Descriptors: The Backbone of Everything?

If you’re anything like me, every day you use countless extraordinary items that, due to their prevalence and reliability, have become mundane. And because of this banality, you never stop to think about what’s actually happening under the hood, so to speak.

For example, starting simply, you turn a key in a lock and the door opens. But inside there are half a dozen rods that your key perfectly aligns to prevent would-be thieves from gaining access.

Another example would be when you’re on your way to work and stop at a traffic light. Someone has programmed this array of bulbs and wires to detect when cars are there, and if a pedestrian has pushed the crossing button. Everything is timed right so that everyone gets their turn. There are microcontrollers, inductive sensors, switches and buttons all over the place. And yet, for the end user, it’s boiled down to: “Green means go, red means stop, and yellow means speed up as long as you don’t spot any police.”

Cooperative Cogs
Elevators, wristwatches, automobiles… heck, go on YouTube and look up how they make tinned baked beans.

Not to mention the most obvious example: you’re almost certainly reading this very article on some kind of internet connected device. Millions or billions of bits of information just went hurtling under oceans and through optical cables and copper wires, and perhaps even through thin air, just to draw entertaining and informative pixels on your screen. And it (more or less) just works.

This post is about something whose complexity lies somewhere between locks and The Entire Internet. It’s a feature of Python that I (and probably many, many other developers) have used for a very long time, without ever bothering to figure out what was really going on.

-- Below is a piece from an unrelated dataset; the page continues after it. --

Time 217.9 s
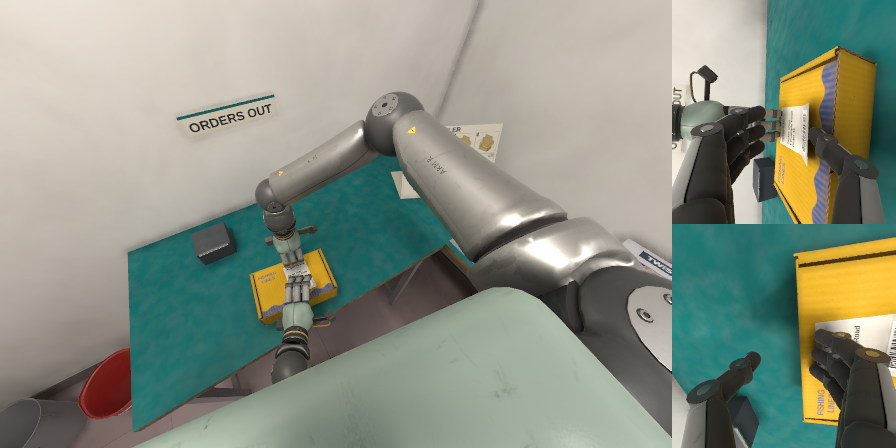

If you’ve used something like Django or SQLAlchemy then you will probably have created a model or form class like this (Django example incoming):

class Person(Model):
    first_name = CharField()
    last_name = CharField()
    birth_date = DateField()

Then you know that once a person is loaded from the database, you can read and write their attributes like this:

>>> person = Person.objects.get(id=1)

>>> print(person.first_name)  # prints the first name
'Unix'
>>> person.birth_date = date(1970, 1, 1)  # set the birth date

Are you wondering now what I’m getting at? Everything looks normal, I know. But what if we look at the types of these attributes, e.g:

>>> type(person.first_name)
<class 'str'>

Again, you’re probably wondering what I’m getting at; this all seems normal, right? Then I have a question for you: why is the type of person.first_name not CharField?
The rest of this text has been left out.